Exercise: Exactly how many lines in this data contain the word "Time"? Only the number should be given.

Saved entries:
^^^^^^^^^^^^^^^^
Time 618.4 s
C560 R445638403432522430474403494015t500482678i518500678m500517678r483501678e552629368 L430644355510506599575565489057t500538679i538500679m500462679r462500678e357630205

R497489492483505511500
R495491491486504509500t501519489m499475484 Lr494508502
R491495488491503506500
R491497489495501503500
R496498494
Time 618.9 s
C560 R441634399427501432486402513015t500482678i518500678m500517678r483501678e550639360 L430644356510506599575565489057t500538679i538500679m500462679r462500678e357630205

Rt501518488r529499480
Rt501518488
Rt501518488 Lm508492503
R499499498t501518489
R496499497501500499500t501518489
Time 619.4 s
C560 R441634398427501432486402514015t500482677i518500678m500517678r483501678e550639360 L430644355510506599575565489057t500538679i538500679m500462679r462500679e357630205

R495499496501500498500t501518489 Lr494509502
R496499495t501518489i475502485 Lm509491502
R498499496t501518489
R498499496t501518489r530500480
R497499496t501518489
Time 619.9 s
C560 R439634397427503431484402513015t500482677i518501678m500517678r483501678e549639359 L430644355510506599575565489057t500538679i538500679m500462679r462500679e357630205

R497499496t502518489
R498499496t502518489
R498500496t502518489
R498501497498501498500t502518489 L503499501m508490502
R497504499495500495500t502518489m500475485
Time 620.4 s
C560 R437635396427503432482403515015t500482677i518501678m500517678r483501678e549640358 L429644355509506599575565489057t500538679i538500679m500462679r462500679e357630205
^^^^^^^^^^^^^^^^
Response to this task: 5